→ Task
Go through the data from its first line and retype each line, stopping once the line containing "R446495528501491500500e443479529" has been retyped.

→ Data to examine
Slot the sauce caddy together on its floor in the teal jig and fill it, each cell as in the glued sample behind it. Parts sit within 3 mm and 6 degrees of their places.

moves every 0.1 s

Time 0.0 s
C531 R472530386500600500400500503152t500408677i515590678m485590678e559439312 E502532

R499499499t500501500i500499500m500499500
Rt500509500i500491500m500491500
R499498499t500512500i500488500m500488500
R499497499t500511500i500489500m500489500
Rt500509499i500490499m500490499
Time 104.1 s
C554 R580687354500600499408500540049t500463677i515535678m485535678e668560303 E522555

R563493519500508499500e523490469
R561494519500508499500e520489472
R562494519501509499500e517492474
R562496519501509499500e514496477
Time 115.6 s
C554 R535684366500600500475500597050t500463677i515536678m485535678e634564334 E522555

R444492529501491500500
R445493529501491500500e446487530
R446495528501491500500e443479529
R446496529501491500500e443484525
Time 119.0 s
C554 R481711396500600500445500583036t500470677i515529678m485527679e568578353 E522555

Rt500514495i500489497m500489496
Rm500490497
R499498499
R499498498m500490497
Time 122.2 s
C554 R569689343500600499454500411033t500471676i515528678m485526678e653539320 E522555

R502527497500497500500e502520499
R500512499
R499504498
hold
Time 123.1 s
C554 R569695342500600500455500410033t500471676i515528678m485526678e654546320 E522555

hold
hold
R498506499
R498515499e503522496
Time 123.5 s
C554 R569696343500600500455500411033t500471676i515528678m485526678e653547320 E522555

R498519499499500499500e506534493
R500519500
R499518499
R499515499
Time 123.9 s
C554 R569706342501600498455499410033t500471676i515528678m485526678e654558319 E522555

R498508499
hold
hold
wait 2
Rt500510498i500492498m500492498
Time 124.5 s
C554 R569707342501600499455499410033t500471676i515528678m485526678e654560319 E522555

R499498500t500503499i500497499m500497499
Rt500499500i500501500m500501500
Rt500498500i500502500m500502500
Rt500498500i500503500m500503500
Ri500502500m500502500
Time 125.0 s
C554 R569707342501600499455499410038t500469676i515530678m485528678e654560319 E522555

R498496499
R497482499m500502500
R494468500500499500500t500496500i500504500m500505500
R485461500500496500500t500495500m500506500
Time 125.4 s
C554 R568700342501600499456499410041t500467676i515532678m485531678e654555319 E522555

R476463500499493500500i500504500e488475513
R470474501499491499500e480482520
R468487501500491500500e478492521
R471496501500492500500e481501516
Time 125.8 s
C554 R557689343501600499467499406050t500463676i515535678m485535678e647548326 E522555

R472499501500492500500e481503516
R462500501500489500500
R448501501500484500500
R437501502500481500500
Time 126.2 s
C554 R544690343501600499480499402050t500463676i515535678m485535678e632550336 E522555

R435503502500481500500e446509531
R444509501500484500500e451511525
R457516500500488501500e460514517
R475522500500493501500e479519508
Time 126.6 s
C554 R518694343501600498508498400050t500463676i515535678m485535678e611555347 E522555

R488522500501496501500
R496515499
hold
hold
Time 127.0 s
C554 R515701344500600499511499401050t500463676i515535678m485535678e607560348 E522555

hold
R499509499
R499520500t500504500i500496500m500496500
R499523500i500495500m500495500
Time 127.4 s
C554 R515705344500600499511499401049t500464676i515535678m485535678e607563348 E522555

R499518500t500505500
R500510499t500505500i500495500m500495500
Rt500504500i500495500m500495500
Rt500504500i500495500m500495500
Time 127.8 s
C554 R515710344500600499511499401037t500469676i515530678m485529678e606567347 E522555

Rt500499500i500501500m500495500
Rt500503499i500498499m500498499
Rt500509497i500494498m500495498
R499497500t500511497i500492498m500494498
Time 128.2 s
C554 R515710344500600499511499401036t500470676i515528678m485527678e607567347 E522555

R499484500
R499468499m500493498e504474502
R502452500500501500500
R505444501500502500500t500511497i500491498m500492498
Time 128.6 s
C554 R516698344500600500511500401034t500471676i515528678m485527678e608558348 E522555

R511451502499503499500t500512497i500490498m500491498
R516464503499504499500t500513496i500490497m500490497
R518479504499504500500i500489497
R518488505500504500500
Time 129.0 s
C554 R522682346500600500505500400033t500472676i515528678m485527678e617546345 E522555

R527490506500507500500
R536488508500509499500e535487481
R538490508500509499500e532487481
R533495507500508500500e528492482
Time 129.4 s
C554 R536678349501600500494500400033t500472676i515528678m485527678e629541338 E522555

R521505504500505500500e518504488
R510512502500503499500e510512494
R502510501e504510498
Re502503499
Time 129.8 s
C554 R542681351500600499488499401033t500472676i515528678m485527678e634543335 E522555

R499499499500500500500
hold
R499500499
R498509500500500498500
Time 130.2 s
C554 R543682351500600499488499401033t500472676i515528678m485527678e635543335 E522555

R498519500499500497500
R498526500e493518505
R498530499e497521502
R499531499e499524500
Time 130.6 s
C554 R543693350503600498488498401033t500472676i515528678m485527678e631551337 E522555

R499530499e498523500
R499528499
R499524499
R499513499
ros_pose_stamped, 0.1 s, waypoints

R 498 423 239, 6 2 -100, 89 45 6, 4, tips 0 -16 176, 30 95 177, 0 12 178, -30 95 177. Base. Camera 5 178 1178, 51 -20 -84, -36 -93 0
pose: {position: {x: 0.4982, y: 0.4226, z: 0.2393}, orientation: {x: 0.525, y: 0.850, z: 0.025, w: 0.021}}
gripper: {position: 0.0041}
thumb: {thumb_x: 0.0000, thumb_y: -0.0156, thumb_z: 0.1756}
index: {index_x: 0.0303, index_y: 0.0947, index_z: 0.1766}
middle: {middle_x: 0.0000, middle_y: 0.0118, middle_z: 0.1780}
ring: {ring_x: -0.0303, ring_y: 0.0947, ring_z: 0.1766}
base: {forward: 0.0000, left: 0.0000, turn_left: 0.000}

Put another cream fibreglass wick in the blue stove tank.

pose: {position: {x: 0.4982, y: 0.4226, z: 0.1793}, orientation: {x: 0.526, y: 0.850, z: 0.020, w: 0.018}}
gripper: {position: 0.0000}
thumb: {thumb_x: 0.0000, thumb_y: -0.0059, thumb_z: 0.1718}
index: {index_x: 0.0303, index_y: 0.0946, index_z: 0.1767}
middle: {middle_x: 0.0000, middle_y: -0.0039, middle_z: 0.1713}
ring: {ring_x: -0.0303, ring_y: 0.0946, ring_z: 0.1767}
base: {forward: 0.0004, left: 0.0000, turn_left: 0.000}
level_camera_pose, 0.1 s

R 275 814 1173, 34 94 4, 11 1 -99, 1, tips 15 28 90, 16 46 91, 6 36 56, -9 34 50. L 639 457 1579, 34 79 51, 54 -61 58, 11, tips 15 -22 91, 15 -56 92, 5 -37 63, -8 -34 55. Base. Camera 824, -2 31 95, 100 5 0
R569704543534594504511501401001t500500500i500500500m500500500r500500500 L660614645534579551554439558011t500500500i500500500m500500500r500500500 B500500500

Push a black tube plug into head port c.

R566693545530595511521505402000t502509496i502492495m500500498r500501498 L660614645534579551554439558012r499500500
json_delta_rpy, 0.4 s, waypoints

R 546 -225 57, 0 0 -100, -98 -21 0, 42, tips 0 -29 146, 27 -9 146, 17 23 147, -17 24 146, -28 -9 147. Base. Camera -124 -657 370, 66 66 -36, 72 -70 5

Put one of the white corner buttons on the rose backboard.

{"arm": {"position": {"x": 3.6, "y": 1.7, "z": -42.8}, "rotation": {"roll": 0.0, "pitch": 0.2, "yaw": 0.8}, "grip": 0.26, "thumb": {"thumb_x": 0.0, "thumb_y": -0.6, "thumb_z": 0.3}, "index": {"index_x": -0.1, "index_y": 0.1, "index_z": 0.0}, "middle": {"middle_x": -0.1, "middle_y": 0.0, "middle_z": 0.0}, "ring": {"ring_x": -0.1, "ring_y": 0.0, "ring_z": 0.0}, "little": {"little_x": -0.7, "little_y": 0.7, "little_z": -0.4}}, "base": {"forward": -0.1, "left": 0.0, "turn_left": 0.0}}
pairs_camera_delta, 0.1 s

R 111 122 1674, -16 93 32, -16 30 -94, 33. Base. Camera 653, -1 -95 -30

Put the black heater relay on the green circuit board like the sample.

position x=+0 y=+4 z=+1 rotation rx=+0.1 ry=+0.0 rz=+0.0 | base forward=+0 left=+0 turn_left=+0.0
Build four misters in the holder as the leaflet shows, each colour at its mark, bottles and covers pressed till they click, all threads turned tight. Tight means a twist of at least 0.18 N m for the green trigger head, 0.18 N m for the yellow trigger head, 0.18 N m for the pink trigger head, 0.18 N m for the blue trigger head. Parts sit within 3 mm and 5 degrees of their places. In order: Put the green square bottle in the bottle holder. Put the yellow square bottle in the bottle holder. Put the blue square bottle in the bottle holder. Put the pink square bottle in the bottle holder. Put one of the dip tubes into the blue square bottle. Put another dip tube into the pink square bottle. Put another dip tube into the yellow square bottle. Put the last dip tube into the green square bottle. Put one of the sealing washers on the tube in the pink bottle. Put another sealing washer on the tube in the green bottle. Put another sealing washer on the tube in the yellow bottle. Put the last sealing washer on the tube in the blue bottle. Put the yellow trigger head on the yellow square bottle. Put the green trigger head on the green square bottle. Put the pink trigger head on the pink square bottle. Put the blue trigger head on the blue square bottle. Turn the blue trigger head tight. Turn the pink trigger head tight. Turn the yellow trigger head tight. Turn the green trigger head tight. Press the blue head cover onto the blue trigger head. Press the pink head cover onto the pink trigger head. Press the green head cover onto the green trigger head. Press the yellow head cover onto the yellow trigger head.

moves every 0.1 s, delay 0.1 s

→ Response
Slot the sauce caddy together on its floor in the teal jig and fill it, each cell as in the glued sample behind it. Parts sit within 3 mm and 6 degrees of their places.

moves every 0.1 s

Time 0.0 s
C531 R472530386500600500400500503152t500408677i515590678m485590678e559439312 E502532

R499499499t500501500i500499500m500499500
Rt500509500i500491500m500491500
R499498499t500512500i500488500m500488500
R499497499t500511500i500489500m500489500
Rt500509499i500490499m500490499
Time 104.1 s
C554 R580687354500600499408500540049t500463677i515535678m485535678e668560303 E522555

R563493519500508499500e523490469
R561494519500508499500e520489472
R562494519501509499500e517492474
R562496519501509499500e514496477
Time 115.6 s
C554 R535684366500600500475500597050t500463677i515536678m485535678e634564334 E522555

R444492529501491500500
R445493529501491500500e446487530
R446495528501491500500e443479529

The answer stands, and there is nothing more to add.